Here are some initial thoughts on this (needs further discussions):

CTestData base class (not abstract)

This class will be responsible for providing interface for fetching data, either as a whole or blockwise, either merged or unmerged. So it will provide all four methods :

• get_samples() : returns a CList of feature objects of all num_samples for all the features
• get_merged_samples() : returns a CFeatures instance of merged features (as a whole) created by CFeatures::create_merged_copy()
• get_blocks(index_t num_blocks_current_burst) : returns a CList of feature objects fetched num_blocks times blockwise (maybe for dense features, we can use linalg::blocks which just creates a wrapper for the data without having to allocate separate memory for them)
• get_merged_blocks(index_t num_blocks_current_burst) : returns a merged CFeatures instance for num_blocks from all the underlying distributions.

This class will also be able to handle more than two distributions (since we may soon move into three variable interaction or higher, this will make it flexible). So we'll maintain a m_num_distributions inside CTestData for that which can be set by the user. Then we'll register the samples from each distribution using a register_samples(index_t idx, CFeatures* samples) method which internally keeps them in an array of size m_num_distribution, keeping track of num_samples for each via CFeatures->get_num_vectors() interface, idx being the index in that array (for example if we have two distributions p and q, p will be set at arr[0] and so on). For the case where we want to process these samples blockwise, a set_blocksize(index_ idx) method will be available for the user to set the blocksize per distribution. So B_x B_y things are taken care of here.

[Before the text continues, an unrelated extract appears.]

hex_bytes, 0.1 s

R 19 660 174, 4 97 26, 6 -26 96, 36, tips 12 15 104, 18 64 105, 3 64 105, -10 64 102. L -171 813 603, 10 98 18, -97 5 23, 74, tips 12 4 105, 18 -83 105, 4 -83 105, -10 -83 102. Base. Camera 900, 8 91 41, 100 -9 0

Also, we can add the shuffling code in CTestData itself. Computation components shouldn't bother about data at all. Inside CTestData we can have methods to shuffle the samples from just one distribution or merge both, shuffle and redistribute in the same proportion for sampling null.

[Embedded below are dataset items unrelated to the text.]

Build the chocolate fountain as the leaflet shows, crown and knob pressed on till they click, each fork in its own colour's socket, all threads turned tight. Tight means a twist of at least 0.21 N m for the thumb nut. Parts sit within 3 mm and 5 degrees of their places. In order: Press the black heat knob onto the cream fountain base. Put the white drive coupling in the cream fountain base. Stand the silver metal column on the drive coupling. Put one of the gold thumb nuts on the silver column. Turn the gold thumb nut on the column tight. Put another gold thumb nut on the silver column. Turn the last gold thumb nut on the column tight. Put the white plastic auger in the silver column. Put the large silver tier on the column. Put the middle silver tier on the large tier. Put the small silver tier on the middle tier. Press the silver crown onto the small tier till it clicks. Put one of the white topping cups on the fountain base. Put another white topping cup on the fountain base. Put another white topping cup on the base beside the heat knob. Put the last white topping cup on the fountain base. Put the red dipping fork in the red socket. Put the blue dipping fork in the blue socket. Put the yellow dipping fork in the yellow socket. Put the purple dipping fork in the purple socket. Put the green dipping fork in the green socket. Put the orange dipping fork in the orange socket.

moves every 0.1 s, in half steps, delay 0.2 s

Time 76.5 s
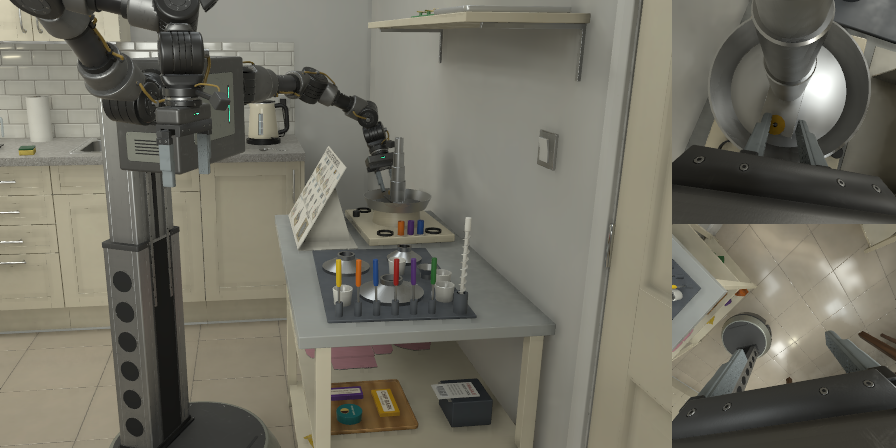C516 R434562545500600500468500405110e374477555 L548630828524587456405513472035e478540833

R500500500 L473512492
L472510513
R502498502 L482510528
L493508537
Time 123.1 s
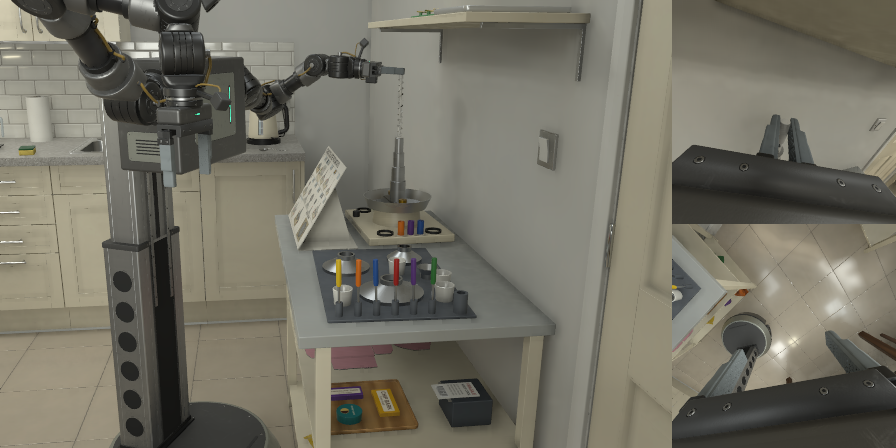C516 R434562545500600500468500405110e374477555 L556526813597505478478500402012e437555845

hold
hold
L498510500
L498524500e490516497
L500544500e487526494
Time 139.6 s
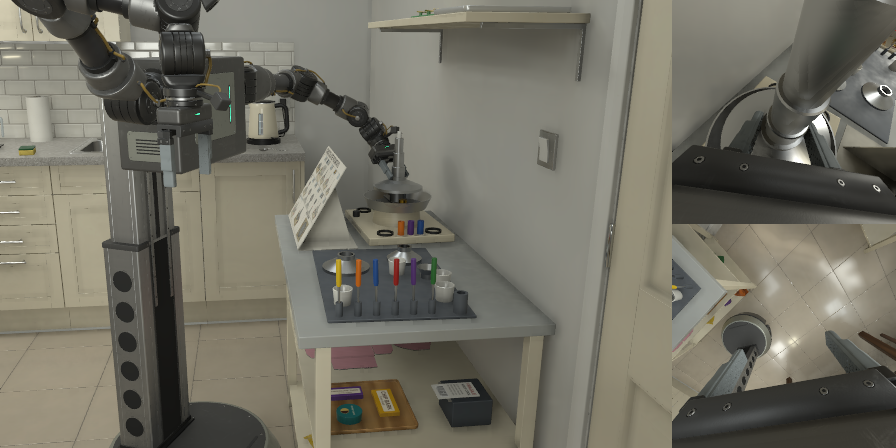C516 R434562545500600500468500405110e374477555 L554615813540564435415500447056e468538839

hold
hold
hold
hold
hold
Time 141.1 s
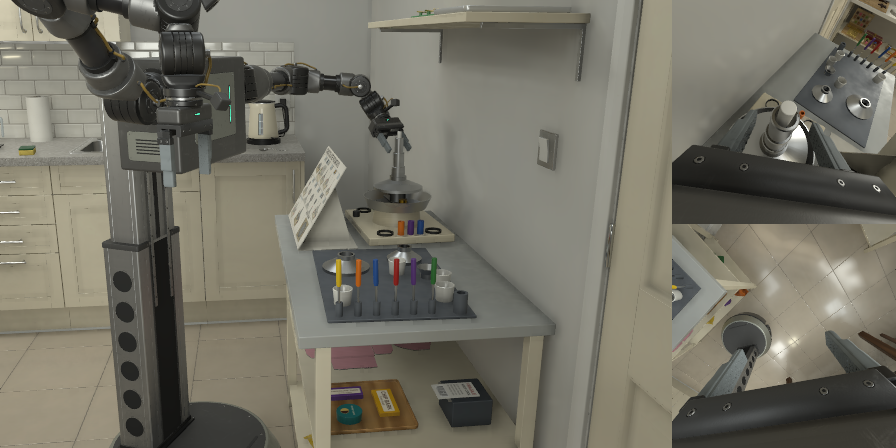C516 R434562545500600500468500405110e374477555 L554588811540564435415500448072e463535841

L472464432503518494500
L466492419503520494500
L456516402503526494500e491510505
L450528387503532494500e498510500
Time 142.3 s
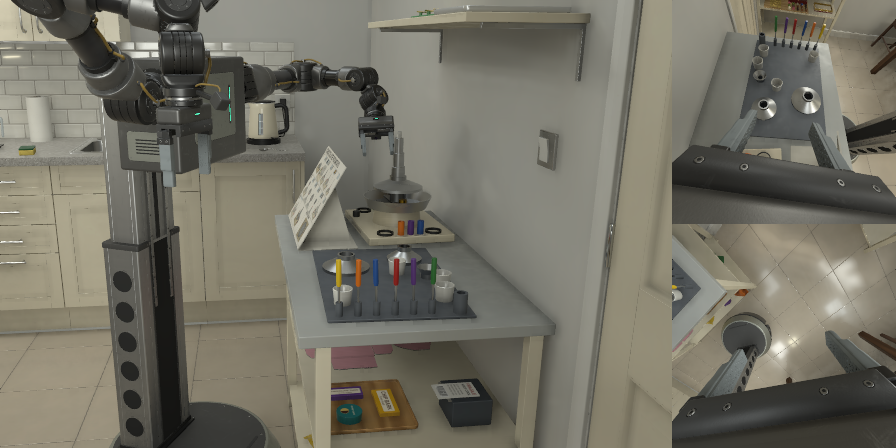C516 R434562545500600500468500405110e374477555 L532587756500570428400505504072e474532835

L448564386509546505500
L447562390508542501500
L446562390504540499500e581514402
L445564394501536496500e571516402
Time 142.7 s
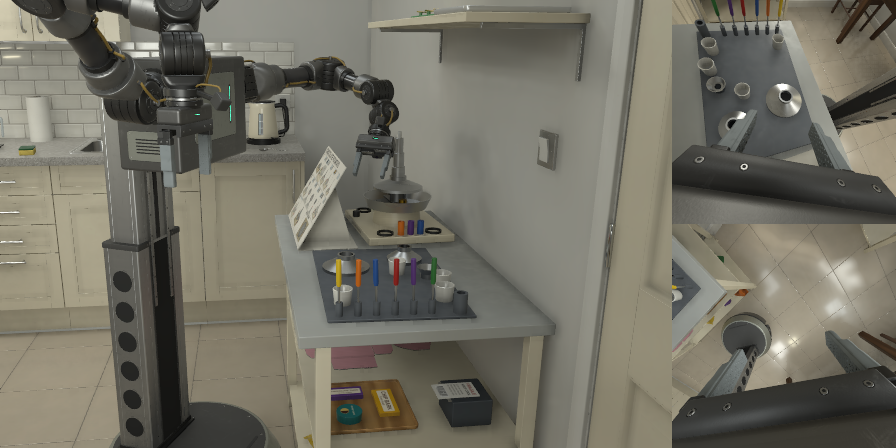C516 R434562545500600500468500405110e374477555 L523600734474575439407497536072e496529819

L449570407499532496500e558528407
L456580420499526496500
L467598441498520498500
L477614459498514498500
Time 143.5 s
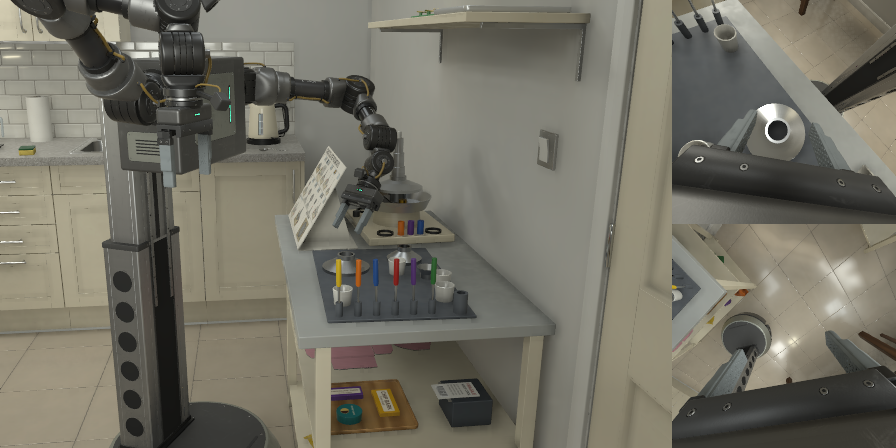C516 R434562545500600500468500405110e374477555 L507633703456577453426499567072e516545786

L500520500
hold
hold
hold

StreamingTestData will just be a subclass of this class which uses streaming features to provide the same interface to the computation components.

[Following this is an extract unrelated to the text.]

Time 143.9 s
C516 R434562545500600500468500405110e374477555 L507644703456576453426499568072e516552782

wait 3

Now, for the computation hierarchy, we will have one CTestData* m_test_data as a component and have a bunch of compute methods. Base class is still CHypothesisTest which will still provide interface for

• compute_statistic()
• compute_blockwise_statistic() [maybe put this somewhere down the hierarchy]
• compute_variance()
• compute_p_value()
• compute_threshold()
• perform_test()
• sample_null()

The rest of the hierarchy can be same. In the subclasses of CIndependenceTest we'll use m_test_data->get_samples()/m_test_data->get_blocks(index_t num_blocks_current_burst) inside the compute_statistic()/compute_blockwise_statistic() methods and for the subclasses of CTwoSampleTest we'll use m_test_data->get_merged_samples()/m_test_data->get_merged_blocks(index_t num_blocks_current_burst) accordingly.

The way it will work is:
First the user will create an instance of CTestData (for CDenseFeatures) or CStreamingTestData (for CStreamingFeatures). Then he'll feed the test data to some CHypothesisTest instance and use the rest just as before. This will work for independence test/conditional-independence test, two-sample test/three-var interaction test. This will also work for different types of features as required by the independence test framework. Also, if someone wants to perform a B-test for non-streaming samples he can (may not be useful though but we don't have to create an instance of CStreamingFeatures from CFeatures each time when someone wants to do that).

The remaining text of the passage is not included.